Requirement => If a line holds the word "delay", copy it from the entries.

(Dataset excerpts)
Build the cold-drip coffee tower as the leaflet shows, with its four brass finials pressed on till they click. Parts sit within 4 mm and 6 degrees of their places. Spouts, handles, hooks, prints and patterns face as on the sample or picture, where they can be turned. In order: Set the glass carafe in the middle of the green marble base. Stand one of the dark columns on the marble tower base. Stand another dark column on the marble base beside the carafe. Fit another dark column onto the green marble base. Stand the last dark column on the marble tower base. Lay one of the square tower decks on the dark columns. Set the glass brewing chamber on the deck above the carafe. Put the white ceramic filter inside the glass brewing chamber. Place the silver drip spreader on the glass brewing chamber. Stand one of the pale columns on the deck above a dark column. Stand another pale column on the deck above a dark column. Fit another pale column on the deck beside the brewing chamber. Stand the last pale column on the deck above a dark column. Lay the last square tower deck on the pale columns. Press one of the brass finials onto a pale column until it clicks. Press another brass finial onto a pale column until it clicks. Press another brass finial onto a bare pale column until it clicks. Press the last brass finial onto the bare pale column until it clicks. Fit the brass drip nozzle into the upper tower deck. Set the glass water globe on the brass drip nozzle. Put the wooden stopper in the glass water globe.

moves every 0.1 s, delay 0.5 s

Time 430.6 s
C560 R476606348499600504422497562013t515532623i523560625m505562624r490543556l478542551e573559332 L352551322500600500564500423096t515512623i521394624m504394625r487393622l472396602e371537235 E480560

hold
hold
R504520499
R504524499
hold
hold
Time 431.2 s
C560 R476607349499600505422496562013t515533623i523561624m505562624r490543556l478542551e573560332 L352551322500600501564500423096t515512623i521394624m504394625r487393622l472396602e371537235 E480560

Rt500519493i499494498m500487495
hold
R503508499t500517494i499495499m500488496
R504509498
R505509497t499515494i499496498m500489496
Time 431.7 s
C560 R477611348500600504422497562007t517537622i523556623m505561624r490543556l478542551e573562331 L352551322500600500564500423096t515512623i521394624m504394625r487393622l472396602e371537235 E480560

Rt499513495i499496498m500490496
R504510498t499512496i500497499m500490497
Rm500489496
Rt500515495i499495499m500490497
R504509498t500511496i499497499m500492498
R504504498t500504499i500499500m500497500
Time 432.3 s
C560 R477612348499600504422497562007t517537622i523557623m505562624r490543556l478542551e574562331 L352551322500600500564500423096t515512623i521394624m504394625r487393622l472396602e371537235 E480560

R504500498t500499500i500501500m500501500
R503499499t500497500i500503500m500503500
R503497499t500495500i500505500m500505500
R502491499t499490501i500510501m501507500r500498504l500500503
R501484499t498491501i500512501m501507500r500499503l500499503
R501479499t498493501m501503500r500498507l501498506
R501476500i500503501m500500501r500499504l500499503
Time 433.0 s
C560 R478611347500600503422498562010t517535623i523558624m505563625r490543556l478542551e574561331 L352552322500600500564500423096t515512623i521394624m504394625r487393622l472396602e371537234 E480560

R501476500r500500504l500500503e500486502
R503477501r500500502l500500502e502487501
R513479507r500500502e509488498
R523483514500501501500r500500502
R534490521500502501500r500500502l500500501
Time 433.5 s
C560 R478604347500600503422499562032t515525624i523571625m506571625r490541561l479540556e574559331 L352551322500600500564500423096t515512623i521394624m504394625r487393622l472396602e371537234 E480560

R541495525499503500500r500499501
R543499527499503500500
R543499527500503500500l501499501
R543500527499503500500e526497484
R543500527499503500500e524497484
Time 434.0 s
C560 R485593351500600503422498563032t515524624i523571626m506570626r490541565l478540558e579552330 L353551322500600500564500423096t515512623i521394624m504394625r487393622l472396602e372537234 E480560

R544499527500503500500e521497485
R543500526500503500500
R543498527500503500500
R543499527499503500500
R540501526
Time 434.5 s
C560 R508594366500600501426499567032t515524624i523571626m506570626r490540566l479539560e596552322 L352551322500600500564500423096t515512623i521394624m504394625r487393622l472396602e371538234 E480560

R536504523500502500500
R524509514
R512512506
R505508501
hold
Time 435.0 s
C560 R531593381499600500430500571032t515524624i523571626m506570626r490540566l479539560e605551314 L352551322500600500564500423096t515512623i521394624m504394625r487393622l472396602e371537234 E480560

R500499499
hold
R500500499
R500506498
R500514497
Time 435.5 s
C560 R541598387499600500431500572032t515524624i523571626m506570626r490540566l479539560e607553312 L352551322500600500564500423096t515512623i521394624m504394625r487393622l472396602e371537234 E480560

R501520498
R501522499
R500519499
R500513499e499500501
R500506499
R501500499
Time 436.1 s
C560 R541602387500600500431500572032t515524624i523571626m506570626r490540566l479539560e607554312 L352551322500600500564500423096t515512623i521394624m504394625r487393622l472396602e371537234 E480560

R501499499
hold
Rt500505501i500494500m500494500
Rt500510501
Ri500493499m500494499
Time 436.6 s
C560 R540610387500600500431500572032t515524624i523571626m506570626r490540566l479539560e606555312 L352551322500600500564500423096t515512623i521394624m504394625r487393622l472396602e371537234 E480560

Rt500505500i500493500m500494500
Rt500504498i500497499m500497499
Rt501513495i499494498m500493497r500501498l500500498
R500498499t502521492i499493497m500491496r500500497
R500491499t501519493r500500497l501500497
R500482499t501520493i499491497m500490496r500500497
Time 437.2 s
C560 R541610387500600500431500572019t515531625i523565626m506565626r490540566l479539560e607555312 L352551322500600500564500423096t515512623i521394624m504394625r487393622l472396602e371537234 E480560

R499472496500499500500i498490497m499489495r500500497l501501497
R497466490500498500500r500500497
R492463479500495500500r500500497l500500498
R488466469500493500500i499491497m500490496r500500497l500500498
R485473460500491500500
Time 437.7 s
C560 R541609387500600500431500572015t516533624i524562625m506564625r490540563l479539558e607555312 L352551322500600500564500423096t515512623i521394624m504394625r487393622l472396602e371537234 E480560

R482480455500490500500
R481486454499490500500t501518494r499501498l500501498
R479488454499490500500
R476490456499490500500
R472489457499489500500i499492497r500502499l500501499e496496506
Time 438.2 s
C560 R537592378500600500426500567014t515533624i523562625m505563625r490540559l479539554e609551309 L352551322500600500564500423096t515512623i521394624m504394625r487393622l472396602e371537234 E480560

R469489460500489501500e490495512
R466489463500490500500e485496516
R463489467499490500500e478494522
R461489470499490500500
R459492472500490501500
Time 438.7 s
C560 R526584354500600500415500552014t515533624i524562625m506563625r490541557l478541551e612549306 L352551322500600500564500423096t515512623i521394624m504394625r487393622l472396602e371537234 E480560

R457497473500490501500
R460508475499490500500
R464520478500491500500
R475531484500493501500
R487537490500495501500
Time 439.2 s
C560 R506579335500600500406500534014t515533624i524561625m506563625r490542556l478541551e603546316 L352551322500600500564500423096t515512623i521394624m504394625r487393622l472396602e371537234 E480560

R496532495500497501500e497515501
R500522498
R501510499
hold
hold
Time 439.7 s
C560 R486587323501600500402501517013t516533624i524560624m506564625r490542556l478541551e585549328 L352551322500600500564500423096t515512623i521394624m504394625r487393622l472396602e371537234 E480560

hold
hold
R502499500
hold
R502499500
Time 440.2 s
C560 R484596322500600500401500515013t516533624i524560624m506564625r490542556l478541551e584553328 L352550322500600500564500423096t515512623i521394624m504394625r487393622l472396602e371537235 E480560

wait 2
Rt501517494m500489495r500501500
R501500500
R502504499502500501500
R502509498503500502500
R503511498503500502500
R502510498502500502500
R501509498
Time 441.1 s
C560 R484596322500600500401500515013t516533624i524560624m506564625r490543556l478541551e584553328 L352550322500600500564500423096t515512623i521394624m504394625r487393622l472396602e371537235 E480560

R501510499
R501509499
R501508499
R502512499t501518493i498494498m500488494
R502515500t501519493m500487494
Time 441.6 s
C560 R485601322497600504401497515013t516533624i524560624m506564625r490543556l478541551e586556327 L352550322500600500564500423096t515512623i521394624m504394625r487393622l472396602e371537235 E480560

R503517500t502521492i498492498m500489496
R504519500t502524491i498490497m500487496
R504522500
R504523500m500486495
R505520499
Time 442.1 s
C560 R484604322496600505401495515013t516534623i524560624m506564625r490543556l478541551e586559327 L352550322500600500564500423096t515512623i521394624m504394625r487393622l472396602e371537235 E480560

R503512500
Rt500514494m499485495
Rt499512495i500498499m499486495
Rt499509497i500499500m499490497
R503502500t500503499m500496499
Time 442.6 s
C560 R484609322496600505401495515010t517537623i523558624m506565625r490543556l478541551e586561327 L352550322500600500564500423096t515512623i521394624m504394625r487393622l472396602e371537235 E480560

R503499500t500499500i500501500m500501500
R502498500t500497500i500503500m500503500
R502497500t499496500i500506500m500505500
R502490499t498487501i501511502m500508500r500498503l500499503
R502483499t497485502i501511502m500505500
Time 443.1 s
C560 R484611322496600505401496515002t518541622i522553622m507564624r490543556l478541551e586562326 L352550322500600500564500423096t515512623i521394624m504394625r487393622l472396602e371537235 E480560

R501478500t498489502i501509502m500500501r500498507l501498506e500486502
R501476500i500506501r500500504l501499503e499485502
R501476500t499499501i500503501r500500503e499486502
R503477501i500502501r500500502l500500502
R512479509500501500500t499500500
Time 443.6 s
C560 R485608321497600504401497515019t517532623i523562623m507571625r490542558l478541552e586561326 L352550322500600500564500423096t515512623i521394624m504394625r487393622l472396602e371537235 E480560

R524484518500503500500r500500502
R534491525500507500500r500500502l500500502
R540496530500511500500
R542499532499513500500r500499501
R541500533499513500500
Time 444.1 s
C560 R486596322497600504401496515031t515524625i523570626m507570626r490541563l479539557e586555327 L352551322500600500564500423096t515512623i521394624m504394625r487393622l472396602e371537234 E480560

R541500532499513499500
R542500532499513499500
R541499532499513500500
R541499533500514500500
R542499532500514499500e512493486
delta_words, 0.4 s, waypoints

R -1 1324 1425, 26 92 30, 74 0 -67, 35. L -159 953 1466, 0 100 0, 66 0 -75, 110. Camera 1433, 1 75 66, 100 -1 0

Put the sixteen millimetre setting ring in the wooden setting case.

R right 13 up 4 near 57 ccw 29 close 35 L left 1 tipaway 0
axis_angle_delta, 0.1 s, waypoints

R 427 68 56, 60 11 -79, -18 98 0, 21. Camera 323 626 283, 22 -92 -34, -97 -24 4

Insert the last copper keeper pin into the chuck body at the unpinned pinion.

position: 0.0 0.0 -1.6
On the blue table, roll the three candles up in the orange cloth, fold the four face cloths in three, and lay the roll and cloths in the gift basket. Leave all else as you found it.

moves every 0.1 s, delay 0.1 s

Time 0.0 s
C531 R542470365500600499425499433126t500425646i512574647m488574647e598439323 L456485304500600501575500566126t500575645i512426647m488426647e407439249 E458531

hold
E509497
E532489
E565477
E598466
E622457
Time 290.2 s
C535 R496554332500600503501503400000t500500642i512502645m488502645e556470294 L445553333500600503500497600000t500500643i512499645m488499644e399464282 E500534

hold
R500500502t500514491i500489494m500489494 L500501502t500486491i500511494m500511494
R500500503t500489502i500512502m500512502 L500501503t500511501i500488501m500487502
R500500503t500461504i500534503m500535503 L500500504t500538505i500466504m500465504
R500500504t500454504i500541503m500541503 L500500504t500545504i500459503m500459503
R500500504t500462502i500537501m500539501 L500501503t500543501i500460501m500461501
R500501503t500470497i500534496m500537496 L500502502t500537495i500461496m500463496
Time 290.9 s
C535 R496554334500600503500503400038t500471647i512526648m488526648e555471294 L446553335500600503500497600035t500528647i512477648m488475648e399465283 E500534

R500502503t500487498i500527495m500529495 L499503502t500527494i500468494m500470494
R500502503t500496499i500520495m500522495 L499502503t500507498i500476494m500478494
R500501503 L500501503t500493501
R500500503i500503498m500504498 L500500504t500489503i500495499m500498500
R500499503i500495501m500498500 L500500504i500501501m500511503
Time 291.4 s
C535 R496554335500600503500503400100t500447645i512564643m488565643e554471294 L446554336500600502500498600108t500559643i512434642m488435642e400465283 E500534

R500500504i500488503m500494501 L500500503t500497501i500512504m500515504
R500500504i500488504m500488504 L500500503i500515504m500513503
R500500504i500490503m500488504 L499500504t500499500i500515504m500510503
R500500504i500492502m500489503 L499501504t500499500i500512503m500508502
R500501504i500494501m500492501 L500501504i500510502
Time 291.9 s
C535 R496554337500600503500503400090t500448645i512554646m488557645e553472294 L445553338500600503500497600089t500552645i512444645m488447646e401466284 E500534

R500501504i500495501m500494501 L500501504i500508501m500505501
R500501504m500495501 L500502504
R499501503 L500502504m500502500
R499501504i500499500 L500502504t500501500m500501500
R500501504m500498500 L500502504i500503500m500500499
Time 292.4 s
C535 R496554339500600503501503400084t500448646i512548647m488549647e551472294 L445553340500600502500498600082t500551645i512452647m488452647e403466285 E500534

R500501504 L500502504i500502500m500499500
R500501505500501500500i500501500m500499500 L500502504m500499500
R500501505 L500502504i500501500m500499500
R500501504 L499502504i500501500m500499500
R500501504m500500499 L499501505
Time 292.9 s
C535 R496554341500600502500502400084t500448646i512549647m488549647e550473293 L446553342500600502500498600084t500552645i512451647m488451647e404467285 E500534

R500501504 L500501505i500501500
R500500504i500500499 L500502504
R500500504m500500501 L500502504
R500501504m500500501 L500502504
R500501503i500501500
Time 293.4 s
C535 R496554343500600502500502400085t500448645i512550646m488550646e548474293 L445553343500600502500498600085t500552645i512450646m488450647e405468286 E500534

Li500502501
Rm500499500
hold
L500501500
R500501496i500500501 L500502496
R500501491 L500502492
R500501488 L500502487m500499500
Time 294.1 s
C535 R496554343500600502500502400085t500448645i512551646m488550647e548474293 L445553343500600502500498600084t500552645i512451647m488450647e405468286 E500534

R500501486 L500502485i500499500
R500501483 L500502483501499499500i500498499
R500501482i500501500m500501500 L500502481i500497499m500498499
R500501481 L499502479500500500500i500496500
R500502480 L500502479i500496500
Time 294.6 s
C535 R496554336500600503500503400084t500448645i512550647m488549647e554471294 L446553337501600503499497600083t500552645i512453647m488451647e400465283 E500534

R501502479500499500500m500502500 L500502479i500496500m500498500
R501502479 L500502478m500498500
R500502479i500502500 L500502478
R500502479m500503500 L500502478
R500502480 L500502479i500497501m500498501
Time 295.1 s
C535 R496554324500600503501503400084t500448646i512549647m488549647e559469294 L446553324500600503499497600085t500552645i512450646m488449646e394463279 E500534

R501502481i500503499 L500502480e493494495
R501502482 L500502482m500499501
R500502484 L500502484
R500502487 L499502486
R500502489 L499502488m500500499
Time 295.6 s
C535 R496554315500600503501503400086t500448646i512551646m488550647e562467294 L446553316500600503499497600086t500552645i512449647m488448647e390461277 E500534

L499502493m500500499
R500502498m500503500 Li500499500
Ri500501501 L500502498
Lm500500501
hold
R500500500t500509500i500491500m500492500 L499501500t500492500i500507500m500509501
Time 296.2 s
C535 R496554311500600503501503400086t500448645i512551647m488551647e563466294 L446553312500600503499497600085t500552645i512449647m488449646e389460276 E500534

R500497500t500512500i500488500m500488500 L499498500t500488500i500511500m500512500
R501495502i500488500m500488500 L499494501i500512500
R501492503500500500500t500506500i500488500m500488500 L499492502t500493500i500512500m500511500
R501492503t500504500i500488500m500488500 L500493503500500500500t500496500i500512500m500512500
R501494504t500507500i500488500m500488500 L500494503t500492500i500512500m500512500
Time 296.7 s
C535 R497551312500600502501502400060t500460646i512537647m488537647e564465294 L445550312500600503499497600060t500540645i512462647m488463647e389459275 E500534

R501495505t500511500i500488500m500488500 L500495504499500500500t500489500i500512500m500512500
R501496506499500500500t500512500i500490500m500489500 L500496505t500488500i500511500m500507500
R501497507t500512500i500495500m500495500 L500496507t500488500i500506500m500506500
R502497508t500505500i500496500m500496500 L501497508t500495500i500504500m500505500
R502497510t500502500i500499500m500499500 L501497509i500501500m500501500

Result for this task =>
moves every 0.1 s, delay 0.5 s
moves every 0.1 s, delay 0.1 s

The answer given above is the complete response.